Estimated reading time: 3 minutes
AS-REP Roasting is a post-exploitation attack technique that targets user accounts in Active Directory (AD) that have the “Do not require Kerberos preauthentication” setting enabled. This allows an attacker to request and retrieve AS-REP (Authentication Server Response) messages, which contain an encrypted NTLM hash of the user’s password, and crack them offline.
1. The Kerberos Authentication Process
In a standard Kerberos authentication flow, the client requests a Ticket Granting Ticket (TGT) from the Key Distribution Center (KDC). This process involves:
- The client sends an Authentication Service Request (AS-REQ).
- The KDC responds with an Authentication Server Response (AS-REP), containing an encrypted TGT.
- The encryption key for the AS-REP is derived from the user’s NTLM hash.
Normally, Kerberos preauthentication is required, meaning the AS-REQ must be encrypted using the user’s password-derived key to prove their identity before getting an AS-REP.
However, when the “Do not require Kerberos preauthentication” setting is enabled on an account, anyone can request an AS-REP without needing prior knowledge of the user’s password.
2. Attack Execution: AS-REP Roasting
To perform AS-REP roasting, an attacker follows these steps:
Step 1: Enumerate User Accounts Without Preauthentication
The attacker first identifies accounts that have preauthentication disabled. This can be done using PowerShell:
Get-ADUser -Filter {DoesNotRequirePreAuth -eq $true} -Properties DoesNotRequirePreAuth
PowerView:
Get-DomainUser -PreauthNotRequired
Step 2: Request an AS-REP Ticket for a Target User
The attacker requests an AS-REP for a vulnerable user using Impacket’s GetNPUsers.py:
python3 GetNPUsers.py domain.local/ -usersfile users.txt -format hashcat -output hashes.txt
Since preauthentication is disabled, the KDC directly responds with an AS-REP message containing an encrypted NTLM hash of the user’s password.

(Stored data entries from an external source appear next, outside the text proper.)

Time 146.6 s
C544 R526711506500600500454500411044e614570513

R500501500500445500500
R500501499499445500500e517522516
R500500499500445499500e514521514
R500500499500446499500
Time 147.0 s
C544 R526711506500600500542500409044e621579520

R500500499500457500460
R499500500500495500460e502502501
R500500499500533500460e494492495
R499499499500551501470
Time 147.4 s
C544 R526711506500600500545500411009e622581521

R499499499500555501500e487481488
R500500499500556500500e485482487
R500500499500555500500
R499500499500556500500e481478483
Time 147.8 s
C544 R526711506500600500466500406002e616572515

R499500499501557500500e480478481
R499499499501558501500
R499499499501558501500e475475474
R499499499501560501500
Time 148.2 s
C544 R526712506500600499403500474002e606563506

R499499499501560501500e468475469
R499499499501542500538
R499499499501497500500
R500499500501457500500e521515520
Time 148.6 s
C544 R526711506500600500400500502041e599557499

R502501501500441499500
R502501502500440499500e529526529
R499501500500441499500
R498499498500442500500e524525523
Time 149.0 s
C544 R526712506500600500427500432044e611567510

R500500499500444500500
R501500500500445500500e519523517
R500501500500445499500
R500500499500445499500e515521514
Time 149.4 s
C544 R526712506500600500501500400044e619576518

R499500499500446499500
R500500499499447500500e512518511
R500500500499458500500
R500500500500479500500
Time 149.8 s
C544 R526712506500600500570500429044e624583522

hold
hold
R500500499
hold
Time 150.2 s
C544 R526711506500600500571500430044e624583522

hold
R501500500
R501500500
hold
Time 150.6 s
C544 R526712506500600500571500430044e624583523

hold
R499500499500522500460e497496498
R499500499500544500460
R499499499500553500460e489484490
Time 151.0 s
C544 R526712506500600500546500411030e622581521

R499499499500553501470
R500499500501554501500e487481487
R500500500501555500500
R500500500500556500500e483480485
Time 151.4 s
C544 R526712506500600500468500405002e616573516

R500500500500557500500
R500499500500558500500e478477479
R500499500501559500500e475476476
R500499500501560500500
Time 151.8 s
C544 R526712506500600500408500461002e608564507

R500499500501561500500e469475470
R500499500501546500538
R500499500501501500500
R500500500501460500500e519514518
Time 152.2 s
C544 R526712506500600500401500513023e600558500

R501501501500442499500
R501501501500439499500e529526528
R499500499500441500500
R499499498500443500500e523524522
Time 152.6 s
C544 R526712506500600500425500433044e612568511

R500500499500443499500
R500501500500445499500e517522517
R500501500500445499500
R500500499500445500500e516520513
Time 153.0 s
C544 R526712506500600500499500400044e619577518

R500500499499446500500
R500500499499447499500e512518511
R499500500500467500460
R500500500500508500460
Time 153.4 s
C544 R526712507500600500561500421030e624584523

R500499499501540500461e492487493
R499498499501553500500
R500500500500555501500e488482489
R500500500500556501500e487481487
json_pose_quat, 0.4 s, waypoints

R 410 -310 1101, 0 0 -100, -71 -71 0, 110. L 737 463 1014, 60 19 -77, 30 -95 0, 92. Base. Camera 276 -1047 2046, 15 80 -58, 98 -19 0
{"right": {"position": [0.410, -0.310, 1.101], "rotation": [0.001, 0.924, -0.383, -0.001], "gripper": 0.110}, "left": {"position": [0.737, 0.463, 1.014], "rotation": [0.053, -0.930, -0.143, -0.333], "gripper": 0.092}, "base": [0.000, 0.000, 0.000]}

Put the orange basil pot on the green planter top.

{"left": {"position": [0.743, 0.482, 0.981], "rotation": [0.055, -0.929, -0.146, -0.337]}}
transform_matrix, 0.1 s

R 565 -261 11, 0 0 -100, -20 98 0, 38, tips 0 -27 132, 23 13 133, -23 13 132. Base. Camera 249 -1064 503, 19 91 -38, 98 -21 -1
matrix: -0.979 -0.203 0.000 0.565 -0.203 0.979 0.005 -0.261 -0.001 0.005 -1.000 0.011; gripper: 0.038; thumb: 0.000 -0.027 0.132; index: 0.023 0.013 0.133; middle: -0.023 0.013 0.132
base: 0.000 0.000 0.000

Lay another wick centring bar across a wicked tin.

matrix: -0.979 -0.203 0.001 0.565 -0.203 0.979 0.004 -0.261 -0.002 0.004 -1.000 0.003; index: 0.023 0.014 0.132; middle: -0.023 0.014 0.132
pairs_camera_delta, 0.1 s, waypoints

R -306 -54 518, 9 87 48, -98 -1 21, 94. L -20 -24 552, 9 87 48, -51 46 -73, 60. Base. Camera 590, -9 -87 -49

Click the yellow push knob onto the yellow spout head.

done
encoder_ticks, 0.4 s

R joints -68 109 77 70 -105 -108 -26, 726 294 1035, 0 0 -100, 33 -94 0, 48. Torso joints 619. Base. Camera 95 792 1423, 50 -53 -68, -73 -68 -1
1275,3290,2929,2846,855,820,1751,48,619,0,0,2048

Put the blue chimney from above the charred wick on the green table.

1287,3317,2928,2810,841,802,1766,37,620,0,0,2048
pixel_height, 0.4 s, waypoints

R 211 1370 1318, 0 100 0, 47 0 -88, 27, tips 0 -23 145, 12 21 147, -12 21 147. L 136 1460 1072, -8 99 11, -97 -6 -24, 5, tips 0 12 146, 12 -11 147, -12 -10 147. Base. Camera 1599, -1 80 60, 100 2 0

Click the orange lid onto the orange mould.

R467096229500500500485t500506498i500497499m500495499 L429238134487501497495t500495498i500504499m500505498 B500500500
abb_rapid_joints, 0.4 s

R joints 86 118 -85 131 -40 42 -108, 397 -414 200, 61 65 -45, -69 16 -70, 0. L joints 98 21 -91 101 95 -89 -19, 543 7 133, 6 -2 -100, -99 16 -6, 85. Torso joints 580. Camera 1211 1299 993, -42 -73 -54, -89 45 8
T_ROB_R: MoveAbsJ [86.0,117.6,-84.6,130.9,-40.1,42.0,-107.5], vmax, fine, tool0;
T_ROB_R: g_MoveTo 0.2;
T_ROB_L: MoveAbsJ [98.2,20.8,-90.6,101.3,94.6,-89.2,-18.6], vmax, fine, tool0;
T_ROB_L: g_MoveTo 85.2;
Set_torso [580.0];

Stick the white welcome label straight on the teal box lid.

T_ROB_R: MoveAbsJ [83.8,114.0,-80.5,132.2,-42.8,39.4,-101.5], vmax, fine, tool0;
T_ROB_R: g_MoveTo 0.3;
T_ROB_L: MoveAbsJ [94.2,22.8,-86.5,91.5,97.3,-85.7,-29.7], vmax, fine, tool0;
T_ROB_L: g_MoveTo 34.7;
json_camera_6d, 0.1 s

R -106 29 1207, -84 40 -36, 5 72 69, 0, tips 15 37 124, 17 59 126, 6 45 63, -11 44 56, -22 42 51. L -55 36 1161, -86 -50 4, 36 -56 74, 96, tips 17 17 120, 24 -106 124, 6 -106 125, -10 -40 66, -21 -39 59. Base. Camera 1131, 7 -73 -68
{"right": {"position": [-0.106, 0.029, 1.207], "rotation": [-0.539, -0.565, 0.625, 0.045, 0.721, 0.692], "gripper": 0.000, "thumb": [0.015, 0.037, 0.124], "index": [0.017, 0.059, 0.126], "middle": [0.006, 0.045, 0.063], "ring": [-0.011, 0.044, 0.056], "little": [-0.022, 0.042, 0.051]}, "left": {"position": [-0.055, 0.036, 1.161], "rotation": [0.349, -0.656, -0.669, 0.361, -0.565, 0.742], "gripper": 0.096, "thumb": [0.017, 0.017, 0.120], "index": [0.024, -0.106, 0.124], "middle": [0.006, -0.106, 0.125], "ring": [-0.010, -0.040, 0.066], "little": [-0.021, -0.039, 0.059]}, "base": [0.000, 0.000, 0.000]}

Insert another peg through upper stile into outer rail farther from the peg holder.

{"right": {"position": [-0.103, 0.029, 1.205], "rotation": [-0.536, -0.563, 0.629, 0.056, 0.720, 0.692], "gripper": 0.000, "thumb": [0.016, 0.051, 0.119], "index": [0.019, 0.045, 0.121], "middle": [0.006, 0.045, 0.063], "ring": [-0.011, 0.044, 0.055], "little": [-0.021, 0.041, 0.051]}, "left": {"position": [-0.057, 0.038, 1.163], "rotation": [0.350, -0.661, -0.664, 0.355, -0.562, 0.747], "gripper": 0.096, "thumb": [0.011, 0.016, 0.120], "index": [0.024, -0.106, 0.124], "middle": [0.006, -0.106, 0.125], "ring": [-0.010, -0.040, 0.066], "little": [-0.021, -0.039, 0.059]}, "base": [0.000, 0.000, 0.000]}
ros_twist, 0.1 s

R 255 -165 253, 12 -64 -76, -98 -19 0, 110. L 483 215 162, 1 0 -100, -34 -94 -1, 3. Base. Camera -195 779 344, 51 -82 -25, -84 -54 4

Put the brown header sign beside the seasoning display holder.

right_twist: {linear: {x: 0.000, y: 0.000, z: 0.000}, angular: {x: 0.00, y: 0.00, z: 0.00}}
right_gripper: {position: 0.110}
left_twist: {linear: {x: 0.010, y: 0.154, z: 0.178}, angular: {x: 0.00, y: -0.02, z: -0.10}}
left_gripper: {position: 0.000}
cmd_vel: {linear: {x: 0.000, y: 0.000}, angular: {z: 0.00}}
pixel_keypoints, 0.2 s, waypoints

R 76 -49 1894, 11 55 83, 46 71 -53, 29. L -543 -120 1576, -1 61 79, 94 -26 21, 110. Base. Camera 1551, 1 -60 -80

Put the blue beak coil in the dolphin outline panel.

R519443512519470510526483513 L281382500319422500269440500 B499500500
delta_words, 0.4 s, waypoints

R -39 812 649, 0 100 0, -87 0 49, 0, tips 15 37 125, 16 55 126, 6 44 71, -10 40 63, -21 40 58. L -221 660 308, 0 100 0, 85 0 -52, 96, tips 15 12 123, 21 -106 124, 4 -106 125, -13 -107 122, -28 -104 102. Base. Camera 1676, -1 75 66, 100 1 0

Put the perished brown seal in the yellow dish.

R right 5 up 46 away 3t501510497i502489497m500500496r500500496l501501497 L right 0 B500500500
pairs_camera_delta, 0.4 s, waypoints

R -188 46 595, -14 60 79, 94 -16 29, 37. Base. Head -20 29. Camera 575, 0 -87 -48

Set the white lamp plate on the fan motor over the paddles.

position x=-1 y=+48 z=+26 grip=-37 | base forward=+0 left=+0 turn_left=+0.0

Step 3: Extract and Save the AS-REP Hash
The AS-REP response contains an encrypted NTLM hash, which follows the Kerberos 5 AS-REP etype 23 format. The extracted hash looks like this:
$krb5asrep$23$user@DOMAIN:HASH
This is then saved to a file (e.g., hashes.txt) for offline cracking.
Step 4: Crack the Hash Offline
The attacker attempts to recover the user’s password by brute-forcing the AS-REP hash using Hashcat:
hashcat -m 18200 hashes.txt /path/to/wordlist.txt --force
If the user’s password is weak, Hashcat will recover it.
3. Impact of AS-REP Roasting
- If a privileged account (e.g., Service Account, Domain Admin) is targeted, an attacker could escalate privileges.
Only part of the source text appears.